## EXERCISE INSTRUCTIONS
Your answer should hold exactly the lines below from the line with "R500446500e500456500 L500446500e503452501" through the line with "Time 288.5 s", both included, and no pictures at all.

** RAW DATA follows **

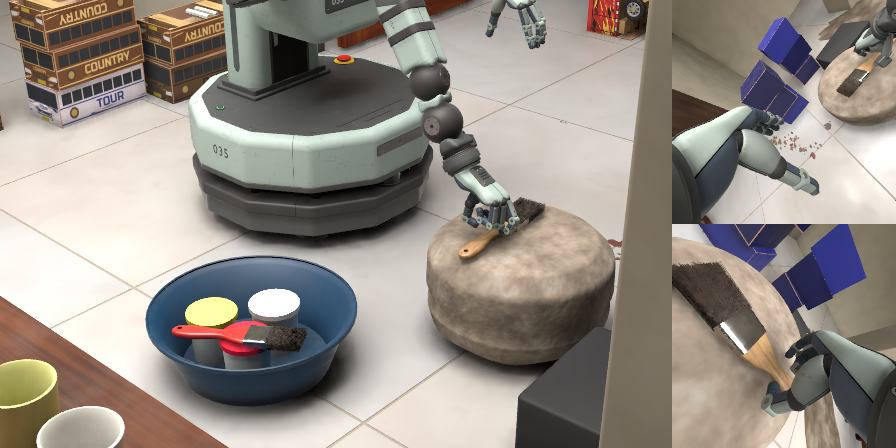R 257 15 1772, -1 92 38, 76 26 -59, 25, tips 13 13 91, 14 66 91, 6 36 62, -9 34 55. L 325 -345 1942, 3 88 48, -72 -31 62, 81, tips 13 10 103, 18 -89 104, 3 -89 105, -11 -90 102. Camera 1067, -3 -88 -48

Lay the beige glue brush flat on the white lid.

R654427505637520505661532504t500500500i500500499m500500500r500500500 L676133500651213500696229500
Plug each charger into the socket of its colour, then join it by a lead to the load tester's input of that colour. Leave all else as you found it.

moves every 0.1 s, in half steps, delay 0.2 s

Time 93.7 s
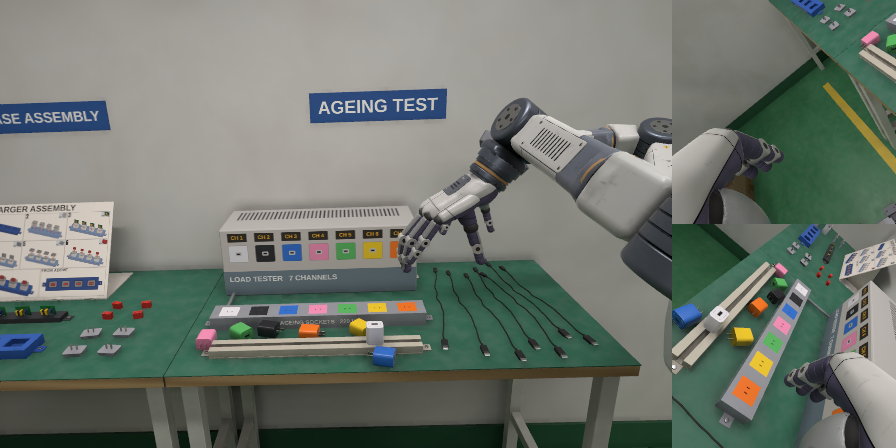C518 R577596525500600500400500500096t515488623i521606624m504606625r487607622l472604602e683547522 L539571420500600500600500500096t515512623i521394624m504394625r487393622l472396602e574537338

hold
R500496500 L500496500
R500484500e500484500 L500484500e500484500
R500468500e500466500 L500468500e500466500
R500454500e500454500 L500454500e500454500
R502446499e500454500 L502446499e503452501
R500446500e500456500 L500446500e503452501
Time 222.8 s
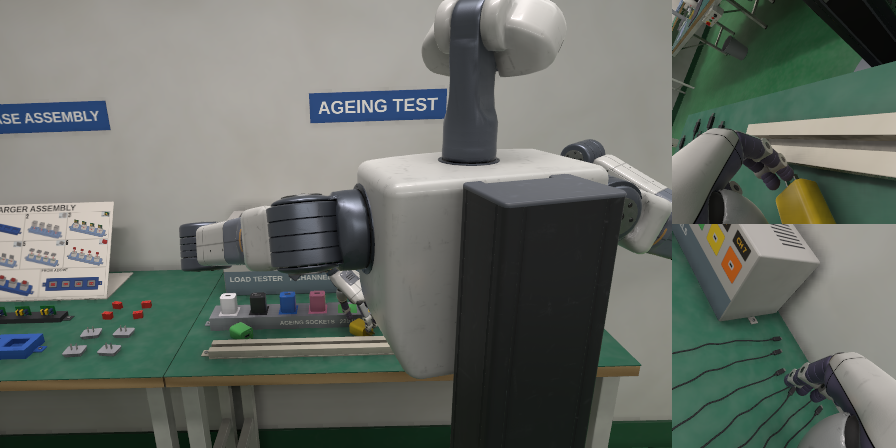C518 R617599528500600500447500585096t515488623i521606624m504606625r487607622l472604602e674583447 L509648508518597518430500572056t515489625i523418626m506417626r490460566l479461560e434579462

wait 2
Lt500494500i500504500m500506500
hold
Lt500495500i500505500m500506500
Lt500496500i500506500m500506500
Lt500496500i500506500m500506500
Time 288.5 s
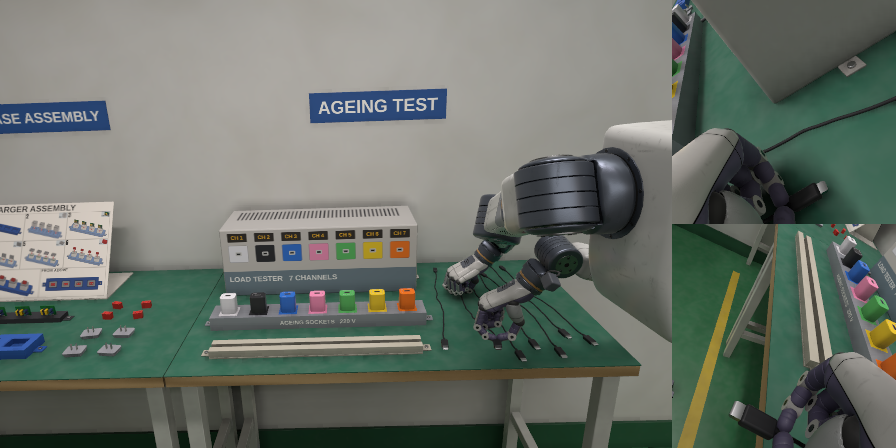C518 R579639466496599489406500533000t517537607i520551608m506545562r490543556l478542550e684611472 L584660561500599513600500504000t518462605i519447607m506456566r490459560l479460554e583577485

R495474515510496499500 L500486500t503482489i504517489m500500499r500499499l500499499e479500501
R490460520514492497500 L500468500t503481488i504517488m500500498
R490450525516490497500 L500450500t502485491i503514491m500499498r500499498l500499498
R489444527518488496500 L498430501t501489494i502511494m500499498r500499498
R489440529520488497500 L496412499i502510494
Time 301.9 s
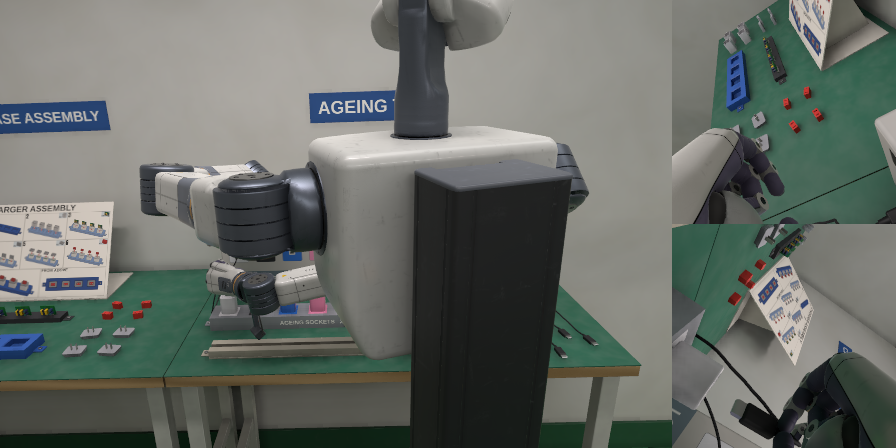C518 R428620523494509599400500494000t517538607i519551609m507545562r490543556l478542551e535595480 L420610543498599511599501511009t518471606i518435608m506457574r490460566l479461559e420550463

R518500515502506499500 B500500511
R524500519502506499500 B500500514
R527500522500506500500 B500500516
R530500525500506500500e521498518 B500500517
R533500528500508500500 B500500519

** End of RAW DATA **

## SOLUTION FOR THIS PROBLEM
R500446500e500456500 L500446500e503452501
Time 222.8 s
C518 R617599528500600500447500585096t515488623i521606624m504606625r487607622l472604602e674583447 L509648508518597518430500572056t515489625i523418626m506417626r490460566l479461560e434579462

wait 2
Lt500494500i500504500m500506500
hold
Lt500495500i500505500m500506500
Lt500496500i500506500m500506500
Lt500496500i500506500m500506500
Time 288.5 s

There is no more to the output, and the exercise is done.